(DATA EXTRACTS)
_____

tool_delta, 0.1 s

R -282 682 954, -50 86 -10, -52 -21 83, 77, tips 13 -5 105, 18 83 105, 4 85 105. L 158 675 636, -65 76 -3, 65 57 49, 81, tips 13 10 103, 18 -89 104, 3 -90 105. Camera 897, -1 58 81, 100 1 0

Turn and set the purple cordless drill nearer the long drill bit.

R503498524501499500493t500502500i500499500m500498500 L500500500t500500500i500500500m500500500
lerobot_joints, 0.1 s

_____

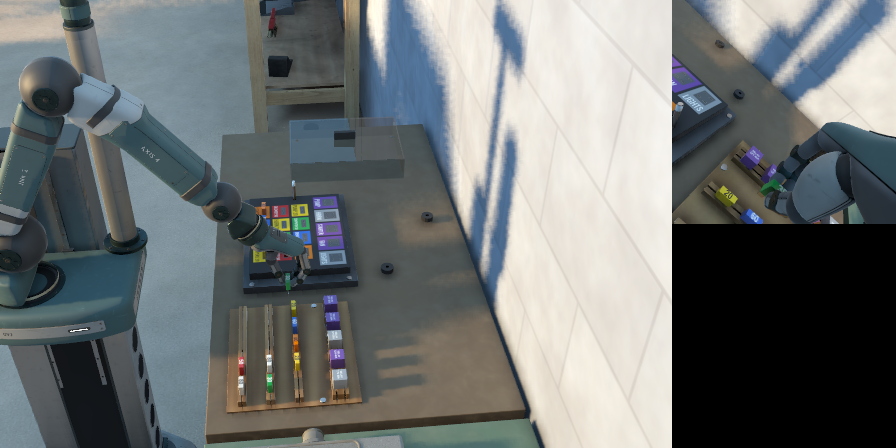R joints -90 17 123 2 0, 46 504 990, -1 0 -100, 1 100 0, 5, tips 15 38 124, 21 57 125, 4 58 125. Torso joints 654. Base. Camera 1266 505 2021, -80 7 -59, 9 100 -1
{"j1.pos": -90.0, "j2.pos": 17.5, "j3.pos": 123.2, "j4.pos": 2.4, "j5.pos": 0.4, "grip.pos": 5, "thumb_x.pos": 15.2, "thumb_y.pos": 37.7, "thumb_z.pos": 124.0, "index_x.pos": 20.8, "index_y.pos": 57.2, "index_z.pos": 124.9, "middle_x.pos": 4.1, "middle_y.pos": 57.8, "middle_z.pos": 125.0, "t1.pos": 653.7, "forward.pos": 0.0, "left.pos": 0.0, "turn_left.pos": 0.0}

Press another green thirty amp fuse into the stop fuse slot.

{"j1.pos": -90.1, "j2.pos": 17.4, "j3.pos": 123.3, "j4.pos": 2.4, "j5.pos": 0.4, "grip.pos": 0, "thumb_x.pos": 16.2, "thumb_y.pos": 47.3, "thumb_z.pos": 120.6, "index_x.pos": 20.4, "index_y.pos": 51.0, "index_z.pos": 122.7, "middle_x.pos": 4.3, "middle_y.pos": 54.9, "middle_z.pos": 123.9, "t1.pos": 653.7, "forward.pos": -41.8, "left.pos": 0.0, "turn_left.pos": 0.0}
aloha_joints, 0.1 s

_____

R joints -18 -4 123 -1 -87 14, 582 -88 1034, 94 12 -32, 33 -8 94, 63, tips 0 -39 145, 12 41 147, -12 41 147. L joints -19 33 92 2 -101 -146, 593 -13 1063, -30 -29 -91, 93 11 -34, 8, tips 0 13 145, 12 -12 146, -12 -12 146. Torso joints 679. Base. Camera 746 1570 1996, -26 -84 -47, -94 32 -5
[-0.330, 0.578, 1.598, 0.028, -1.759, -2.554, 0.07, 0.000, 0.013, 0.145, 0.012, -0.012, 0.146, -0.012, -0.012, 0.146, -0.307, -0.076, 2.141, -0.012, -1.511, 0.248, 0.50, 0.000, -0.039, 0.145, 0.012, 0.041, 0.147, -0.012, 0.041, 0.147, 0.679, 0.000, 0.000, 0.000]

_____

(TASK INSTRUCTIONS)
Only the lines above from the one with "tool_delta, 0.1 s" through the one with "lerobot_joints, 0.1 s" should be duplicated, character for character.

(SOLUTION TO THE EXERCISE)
tool_delta, 0.1 s

R -282 682 954, -50 86 -10, -52 -21 83, 77, tips 13 -5 105, 18 83 105, 4 85 105. L 158 675 636, -65 76 -3, 65 57 49, 81, tips 13 10 103, 18 -89 104, 3 -90 105. Camera 897, -1 58 81, 100 1 0

Turn and set the purple cordless drill nearer the long drill bit.

R503498524501499500493t500502500i500499500m500498500 L500500500t500500500i500500500m500500500
lerobot_joints, 0.1 s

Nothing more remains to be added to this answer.